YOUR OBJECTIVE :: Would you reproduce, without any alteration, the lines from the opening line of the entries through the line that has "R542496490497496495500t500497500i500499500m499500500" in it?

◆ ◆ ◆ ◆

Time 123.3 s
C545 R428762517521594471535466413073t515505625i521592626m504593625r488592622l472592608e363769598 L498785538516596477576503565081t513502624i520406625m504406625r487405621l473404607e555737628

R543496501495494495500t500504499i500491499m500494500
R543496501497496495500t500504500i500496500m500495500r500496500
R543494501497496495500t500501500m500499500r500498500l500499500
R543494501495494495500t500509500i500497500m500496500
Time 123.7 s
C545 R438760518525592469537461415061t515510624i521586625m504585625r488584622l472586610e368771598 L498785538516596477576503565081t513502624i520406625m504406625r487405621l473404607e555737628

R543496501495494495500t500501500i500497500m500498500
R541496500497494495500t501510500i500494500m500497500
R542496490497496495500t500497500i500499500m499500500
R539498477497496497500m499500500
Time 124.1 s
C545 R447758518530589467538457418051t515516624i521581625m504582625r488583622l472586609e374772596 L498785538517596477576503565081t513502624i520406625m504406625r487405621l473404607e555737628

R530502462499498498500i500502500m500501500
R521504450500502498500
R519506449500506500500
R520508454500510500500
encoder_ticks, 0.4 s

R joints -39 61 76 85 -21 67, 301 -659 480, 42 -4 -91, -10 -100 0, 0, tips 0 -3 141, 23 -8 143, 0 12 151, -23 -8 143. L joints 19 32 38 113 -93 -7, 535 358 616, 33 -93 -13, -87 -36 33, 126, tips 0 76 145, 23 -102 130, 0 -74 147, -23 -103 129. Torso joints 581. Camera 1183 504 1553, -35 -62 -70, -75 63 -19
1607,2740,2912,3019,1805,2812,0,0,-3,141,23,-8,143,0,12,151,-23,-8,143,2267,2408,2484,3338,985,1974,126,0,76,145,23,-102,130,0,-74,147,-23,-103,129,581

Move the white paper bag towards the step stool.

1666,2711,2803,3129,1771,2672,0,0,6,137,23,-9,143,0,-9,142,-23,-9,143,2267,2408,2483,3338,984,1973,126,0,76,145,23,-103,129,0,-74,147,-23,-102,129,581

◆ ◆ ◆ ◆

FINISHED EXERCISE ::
Time 123.3 s
C545 R428762517521594471535466413073t515505625i521592626m504593625r488592622l472592608e363769598 L498785538516596477576503565081t513502624i520406625m504406625r487405621l473404607e555737628

R543496501495494495500t500504499i500491499m500494500
R543496501497496495500t500504500i500496500m500495500r500496500
R543494501497496495500t500501500m500499500r500498500l500499500
R543494501495494495500t500509500i500497500m500496500
Time 123.7 s
C545 R438760518525592469537461415061t515510624i521586625m504585625r488584622l472586610e368771598 L498785538516596477576503565081t513502624i520406625m504406625r487405621l473404607e555737628

R543496501495494495500t500501500i500497500m500498500
R541496500497494495500t501510500i500494500m500497500
R542496490497496495500t500497500i500499500m499500500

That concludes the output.